Optimización de la gestión de incidentes para operaciones de TI

Las interrupciones afectan a los resultados.

El tiempo de inactividad a menudo implica no solo la pérdida de ingresos, sino también daños a la reputación, sanciones normativas y de cumplimiento, pérdida de clientes y mayores costes operativos y retrasos, ya que es preciso retirar a los profesionales de TI de otros proyectos para que resuelvan los incidentes.

De hecho, un informe de IHS estima que el tiempo de inactividad cuesta a las organizaciones norteamericanas más de 700 000 millones de dólares al año, y el 78 % de ese coste se atribuye a la pérdida de productividad de los empleados.

Gráfico de la página 9 que muestra el tiempo de inactividad de TI. Destaca que la productividad de los empleados es, con diferencia, el mayor coste. El tiempo de inactividad de TI cuesta a las empresas norteamericanas 700 000 millones de dólares al año, sobre todo por la pérdida de productividad de los empleados.

Cifras como estas dejan claro que la pérdida de ingresos no es la única prioridad, ni siquiera la más importante, para la gestión de incidentes.

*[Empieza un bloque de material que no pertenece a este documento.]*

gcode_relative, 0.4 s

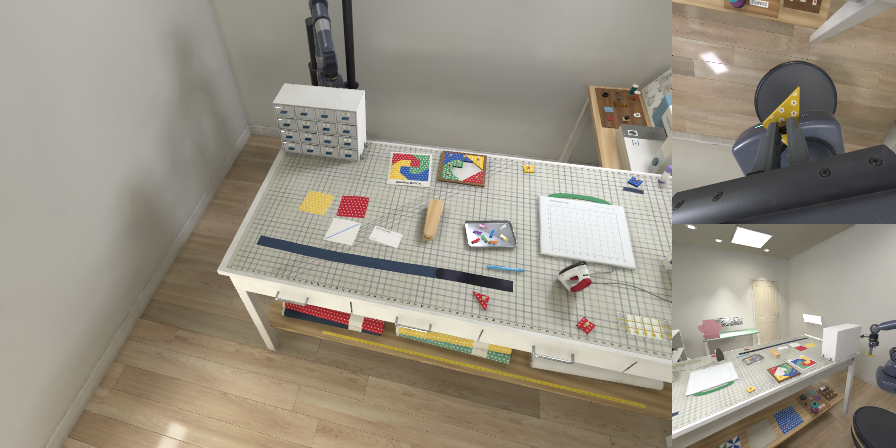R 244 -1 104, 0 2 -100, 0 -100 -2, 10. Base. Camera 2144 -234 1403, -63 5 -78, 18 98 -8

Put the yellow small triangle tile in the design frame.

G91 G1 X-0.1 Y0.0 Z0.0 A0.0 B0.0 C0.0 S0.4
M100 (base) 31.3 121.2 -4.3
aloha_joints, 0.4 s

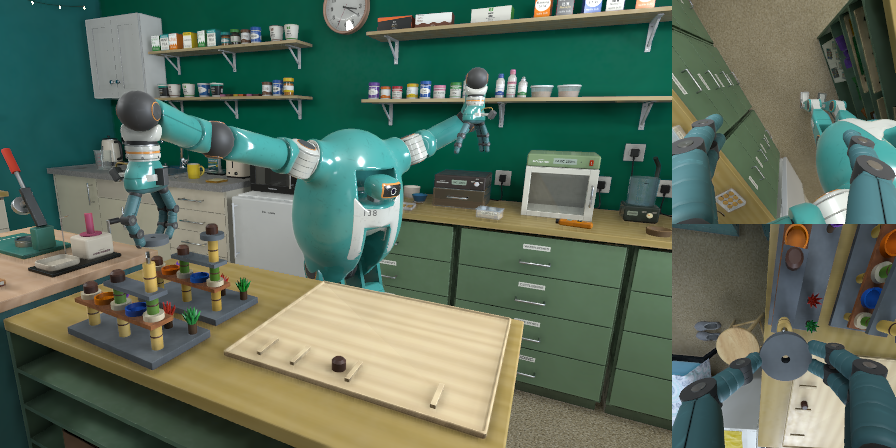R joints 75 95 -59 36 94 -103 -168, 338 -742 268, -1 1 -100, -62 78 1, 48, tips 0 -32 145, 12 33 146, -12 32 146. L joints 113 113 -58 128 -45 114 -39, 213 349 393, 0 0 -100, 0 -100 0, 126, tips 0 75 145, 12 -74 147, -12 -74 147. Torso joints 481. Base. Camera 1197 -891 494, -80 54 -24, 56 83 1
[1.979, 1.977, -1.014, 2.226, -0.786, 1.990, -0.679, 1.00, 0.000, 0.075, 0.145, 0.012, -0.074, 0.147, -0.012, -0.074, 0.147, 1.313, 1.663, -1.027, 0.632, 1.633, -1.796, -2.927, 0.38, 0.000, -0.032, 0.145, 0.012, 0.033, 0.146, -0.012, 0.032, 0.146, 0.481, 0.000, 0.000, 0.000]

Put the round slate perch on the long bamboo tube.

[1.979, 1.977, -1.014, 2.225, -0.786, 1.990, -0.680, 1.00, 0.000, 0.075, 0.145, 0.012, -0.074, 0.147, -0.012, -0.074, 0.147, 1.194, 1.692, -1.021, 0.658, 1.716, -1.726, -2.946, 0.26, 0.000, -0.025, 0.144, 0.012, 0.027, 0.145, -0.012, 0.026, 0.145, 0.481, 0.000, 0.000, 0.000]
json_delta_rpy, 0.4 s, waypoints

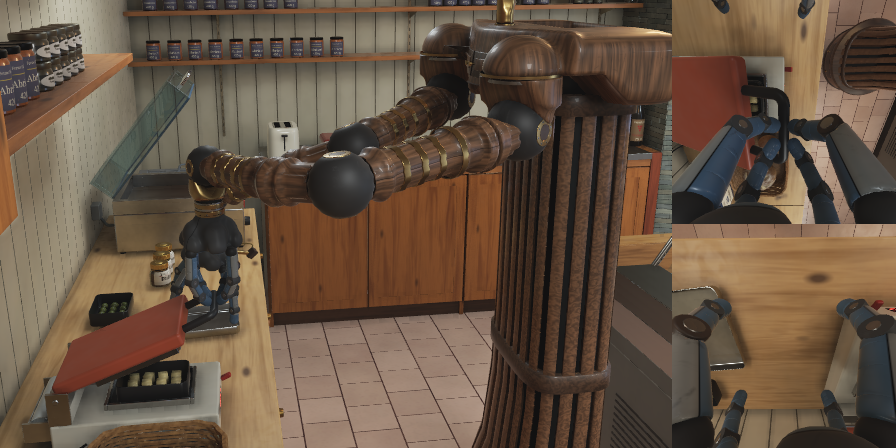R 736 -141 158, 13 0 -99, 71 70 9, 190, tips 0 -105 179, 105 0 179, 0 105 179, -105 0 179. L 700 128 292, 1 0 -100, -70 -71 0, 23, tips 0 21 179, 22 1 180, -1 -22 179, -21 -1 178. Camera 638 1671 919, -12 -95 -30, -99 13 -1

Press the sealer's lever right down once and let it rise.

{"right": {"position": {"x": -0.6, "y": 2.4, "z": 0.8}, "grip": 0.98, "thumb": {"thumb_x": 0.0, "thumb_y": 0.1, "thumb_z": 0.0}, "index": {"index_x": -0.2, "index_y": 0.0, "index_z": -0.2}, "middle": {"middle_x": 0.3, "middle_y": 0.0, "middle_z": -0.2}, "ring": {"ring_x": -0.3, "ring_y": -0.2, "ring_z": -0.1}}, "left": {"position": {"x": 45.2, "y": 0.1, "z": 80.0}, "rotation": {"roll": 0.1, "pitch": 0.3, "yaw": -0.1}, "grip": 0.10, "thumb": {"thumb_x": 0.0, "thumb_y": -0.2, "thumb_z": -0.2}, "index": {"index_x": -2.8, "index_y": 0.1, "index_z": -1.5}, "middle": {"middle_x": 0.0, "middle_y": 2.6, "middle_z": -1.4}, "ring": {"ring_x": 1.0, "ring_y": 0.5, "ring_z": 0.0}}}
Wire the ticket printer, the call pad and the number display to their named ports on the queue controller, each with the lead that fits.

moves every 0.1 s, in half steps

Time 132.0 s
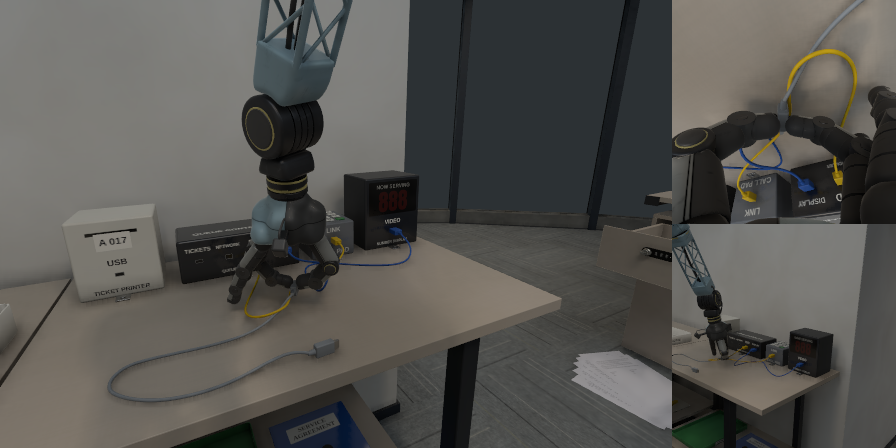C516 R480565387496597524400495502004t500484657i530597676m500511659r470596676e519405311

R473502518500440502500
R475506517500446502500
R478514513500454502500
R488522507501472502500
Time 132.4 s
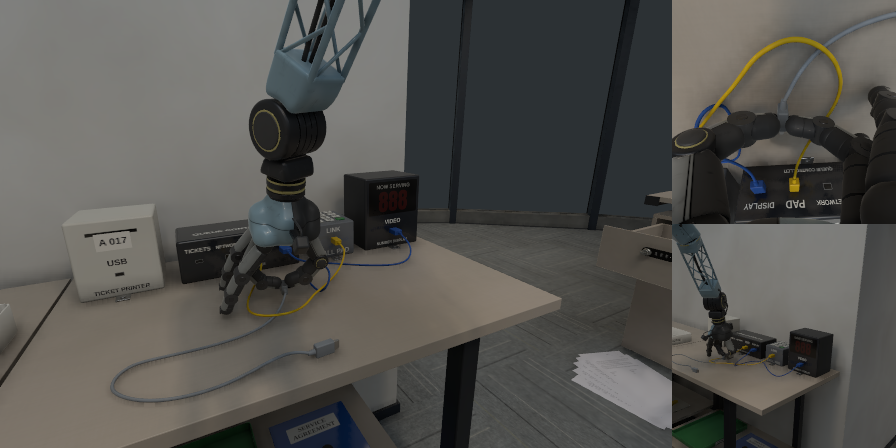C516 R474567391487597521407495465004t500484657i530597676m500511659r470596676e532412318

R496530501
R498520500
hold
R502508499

Un proceso de gestión de incidentes optimizado también debe abordar los desafíos muy reales y costosos de las personas, los procesos y la tecnología que están detrás de la gestión de incidentes.

Los desafíos de la gestión moderna de incidentes de TI

Procesos y tecnologías desconectados

Un efecto secundario de 40 años de innovación informática es que muchas empresas manejan ahora una ecléctica combinación de aplicaciones y sistemas. Algunas aplicaciones se alojan en sus propios centros de datos, donde pueden controlarse de cerca, mientras que otras se entregan en la nube y son gestionadas por proveedores externos.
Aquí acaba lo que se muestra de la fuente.